2. Mr. Sachidanand Jha, appearing on behalf of the petitioner, contended that in view of the definitions of “Bill of exchange” and “Bill of exchange payable on demand” in Sections 2 (2) and 2 (3) of the Indian Stamp Act and Article 13 thereof, the hundis in question must be held to be subject to the mischief of Section 35. Alternatively, he argued that since in the hundis, the drawer and drawee are the same person, it may have to be held that they are not bills of exchange at all, but in eye of law, are promissory notes; but again in view of the provision of the Act they cannot be admitted in evidence.

3. Mr.
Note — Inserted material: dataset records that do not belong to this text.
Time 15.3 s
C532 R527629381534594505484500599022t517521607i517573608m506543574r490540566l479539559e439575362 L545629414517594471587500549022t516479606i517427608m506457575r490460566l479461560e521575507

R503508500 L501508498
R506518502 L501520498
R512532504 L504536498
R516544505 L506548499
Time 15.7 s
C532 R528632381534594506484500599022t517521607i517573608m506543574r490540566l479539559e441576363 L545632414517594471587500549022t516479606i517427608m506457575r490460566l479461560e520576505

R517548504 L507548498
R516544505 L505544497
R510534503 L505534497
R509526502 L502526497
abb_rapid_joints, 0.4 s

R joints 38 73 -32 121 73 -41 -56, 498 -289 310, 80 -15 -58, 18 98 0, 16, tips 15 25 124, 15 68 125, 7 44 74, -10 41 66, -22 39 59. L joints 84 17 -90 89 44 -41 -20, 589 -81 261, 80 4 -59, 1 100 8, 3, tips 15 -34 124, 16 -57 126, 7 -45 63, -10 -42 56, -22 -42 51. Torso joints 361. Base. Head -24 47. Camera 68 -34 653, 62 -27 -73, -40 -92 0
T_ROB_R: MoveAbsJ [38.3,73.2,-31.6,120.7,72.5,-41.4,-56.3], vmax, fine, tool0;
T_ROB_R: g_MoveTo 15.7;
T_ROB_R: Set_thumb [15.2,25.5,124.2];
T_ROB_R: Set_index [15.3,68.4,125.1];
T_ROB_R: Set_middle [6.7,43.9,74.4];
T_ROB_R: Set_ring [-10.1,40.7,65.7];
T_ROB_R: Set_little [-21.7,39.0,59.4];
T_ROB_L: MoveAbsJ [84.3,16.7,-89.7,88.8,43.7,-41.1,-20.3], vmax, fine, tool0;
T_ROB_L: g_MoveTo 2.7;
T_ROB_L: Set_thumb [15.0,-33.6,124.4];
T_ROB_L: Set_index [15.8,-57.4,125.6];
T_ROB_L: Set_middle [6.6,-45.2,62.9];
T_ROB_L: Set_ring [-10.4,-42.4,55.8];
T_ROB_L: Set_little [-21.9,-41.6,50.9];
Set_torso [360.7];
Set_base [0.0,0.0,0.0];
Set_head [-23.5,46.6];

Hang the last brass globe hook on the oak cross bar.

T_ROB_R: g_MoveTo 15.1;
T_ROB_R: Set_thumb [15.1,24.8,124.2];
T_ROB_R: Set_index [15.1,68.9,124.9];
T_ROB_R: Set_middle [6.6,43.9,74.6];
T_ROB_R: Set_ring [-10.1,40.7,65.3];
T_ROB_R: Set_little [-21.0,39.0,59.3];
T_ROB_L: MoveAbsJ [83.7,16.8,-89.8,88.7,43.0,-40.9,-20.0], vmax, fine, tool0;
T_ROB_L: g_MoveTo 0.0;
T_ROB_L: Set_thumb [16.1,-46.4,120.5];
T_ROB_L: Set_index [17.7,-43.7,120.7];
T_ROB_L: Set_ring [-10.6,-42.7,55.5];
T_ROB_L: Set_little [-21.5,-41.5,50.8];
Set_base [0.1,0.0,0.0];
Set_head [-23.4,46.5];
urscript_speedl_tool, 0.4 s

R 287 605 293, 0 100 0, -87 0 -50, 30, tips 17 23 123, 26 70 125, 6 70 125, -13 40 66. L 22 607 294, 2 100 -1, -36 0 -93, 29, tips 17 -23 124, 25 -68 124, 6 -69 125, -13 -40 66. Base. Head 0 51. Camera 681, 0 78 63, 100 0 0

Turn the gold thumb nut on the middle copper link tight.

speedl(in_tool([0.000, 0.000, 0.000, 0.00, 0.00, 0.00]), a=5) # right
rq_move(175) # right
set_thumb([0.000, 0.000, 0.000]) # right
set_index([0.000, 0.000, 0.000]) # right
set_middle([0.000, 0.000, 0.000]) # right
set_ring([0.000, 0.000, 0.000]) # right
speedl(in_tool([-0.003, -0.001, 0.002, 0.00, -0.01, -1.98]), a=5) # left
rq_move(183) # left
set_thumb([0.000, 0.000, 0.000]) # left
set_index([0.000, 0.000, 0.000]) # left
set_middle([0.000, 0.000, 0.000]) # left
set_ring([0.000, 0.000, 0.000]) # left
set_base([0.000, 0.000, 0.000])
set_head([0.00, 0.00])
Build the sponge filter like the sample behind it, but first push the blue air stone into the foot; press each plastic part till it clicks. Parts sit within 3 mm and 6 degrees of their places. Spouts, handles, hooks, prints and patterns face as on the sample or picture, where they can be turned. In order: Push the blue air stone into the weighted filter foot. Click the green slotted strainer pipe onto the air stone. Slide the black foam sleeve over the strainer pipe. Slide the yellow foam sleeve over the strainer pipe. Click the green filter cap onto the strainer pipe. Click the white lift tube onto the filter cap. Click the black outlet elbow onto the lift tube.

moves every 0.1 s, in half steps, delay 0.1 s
Baijnath Prasad No. 2, learned counsel for the opposite party, has taken a preliminary objection on the basis of Section 36 of the Indian Stamp Act which reads as follows:

“36. Where an instrument has been admitted in evidence, such admission shall not, except as provided in Section 61. be called in question at any stage of the same suit or proceeding on the ground that the instrument has not been duly stamped.”

4. A number of decisions have been relied upon on behalf of the plaintiff. Mr. Jha pointed out that in all the reported cases, the admission of the documents was challenged in appeal from the final decision in the suit and no case decides the point where the order admitting the document itself is directly challenged in revision. He has attempted to interpret the section to bar the re-examination of the question at a subsequent stage in the litigation and not when the order of the court admitting the evidence is immediately challenged.

5. It is true that none of the cases cited before me is a case similar to the present one, but on that ground, I do not see any reason to take a different view. The section, as quoted above, says that the admission of an instrument shall not be called in question “at any stage” of the litigation. The expression does not suggest any exception to the rule by reference to time or manner in which the decision of the first court is challenged. As has been observed by the Supreme Court in Hindustan Steel Ltd. v. Dilip Construction Co. (AIR 1969 SC 1238). the Stamp Act is a fiscal measure enacted to secure revenue for the State on certain classes of instruments. It is not enacted to arm a litigant with a weapon of technicality to meet the case of his opponents. The stringent provisions of the Act are conceived in interest of the revenue. With a view to defeat a technical objection by a party challenging the admission of a document, the legislature included Section 36 in the Act. The section

ought to be interpreted in a manner so that its object may be fully achieved. There does not appear, therefore, (any-reason?) to place a narrow meaning of the section. The expression “at any stage” should be given wide connotation. So I hold that the petitioner cannot be allowed to re-agitate the question even by filing a revision application immediately. The observation to the following effect made by the Supreme Court in Javer Chand v. Pukhrai Surana (AIR 1961 SC 1655), although in circumstances which may be distinguishable from the present case, may be usefully quoted (at p. 1657):

“Once a document has been admitted
in evidence as aforesaid, it is not open
either to the trial court itself or to a
court of appeal or revision to go behind
that order.”

6. In the result, I hold that the preliminary objection taken by the plaintiff must prevail. In that view, it is not necessary to decide the point argued by Mr. Jha on the merits of the impugned order. The revision application is dismissed but without costs.